Myślcie sobie co chcecie, ale ja miałam przeogromną frajdę patrząc na Wasze zaangażowanie. Foka, panda, foka, panda – to tak jakby dorośli zrzucili swoje poważne maski i zaczęli bawić się na równi z dziećmi. I właśnie o to chodzi! Kto poznał się na prawdziwym celu tego projektu i zaczął czerpać radość z rysowania, ten na efekty nie będzie musiał długo czekać.
I wcale nie mam tu na myśli idealnego psa, wróbla, czy foki. To przyjdzie z czasem, czy chcecie czy nie, bo rysowanie to tylko kwestia praktyki. W tym wszystkim najważniejsze jest Wasze dobre samopoczucie.

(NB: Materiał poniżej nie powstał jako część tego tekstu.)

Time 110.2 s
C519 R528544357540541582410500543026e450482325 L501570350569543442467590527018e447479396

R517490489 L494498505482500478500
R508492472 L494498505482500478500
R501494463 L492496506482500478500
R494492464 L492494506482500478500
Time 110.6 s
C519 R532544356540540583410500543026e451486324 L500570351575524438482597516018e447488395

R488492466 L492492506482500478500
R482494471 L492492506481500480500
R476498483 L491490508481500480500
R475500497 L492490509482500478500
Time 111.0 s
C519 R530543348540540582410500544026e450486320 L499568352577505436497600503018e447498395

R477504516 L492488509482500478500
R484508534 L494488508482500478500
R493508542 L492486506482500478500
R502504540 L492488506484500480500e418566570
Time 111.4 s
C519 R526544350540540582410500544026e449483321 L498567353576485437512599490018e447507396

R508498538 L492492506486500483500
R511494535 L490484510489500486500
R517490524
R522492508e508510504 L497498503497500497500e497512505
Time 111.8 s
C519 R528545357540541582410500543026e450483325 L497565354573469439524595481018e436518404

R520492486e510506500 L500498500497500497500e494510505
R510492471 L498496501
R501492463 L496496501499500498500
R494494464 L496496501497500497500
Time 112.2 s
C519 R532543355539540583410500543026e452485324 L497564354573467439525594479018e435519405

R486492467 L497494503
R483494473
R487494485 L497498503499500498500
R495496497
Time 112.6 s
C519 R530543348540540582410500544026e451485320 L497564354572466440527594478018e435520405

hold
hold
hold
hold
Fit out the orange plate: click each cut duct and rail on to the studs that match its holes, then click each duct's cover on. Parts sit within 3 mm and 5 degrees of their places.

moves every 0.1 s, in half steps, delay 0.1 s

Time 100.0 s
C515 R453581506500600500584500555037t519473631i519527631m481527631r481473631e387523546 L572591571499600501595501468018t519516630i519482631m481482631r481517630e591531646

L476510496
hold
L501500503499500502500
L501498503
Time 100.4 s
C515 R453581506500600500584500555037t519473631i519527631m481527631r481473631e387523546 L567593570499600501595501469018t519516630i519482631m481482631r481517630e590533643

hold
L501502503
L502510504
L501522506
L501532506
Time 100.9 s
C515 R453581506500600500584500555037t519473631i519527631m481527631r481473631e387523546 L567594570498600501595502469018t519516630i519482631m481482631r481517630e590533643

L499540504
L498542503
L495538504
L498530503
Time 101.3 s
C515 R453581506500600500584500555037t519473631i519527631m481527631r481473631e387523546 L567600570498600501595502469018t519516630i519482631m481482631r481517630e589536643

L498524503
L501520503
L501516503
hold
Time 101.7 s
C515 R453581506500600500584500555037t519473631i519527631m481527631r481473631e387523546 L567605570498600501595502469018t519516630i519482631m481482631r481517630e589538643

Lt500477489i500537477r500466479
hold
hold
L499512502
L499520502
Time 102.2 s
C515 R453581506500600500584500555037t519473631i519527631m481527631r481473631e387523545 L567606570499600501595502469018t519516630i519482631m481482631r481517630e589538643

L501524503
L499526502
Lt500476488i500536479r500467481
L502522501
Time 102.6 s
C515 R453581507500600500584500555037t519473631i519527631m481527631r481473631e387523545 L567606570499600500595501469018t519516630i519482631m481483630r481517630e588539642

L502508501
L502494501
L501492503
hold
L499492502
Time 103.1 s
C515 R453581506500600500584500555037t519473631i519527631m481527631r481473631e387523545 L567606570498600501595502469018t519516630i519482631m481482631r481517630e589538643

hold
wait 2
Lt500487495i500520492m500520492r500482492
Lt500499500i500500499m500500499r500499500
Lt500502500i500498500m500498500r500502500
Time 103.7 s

Ludzie nie dlatego przestają się bawić, że się starzeją, lecz starzeją się, bo przestają się bawić.
Mark Twain
Rysując możemy dać upust negatywnym emocjom, poprawić pamięć i koncentracje, pobudzić naszą kreatywność. Musimy tylko to polubić i dobrze się bawić! I właśnie dlatego dostajecie ode mnie karty. Każdy z nas lubi to uczucie, gdy coś nam się udaje. Automatycznie zyskujemy +100 punktów do dobrego samopoczucia i lepszej samooceny. Nieraz samo przekonanie, że czegoś nie potrafimy wystarczy, żebyśmy nawet nie spróbowali. Co innego, gdy ktoś nas poprowadzi i pokaże jak zacząć ;)
Foka to dobry wybór
Jest trochę jak pies, trochę jak kot, ma też coś z wróbla. Tak, foka to bardzo dobry wybór, bo powtarzalność elementów jest kwestią kluczową w procesie doskonalenia i zapamiętywania. Cały czas głowię się nad tym, jakby Wam to całe rysowanie jeszcze bardziej ułatwić. Zmodyfikowałam delikatnie kolejność poszczególnych kroków. Waszym zadaniem jest porównać fokę z wróblem i ocenić, który schemat jest dla Was łatwiejszy. Najpierw oczy? Czy najpierw głowa? Takie oto egzystencjalne dylematy muszą rozstrzygać dorośli ludzie, którzy chcą rysować i czerpać z tego frajdę :) Napiszcie o tym w komentarzach lub bezpośrednio do mnie: blog.mamarak@gmail.com
Bawcie się dobrze, cieszcie się małymi sukcesami i zarażajcie radością twórczą swoje dzieci!
2 odpowiedzi na “Foka. Jak narysować fokę? Rodzic na warsztat”
Najpierw oczy!!! Jak narysuje głowę, to potem mi się w niej nie mieści cała mordka :)
Hmm, widzę, że zadania są bardzo podzielone. Każdy ma swój ulubiony sposób :) Zachęcam Was do takich prób. Eksperymentujcie i zmieniajcie kolejność – tu zaczyna się kreatywność!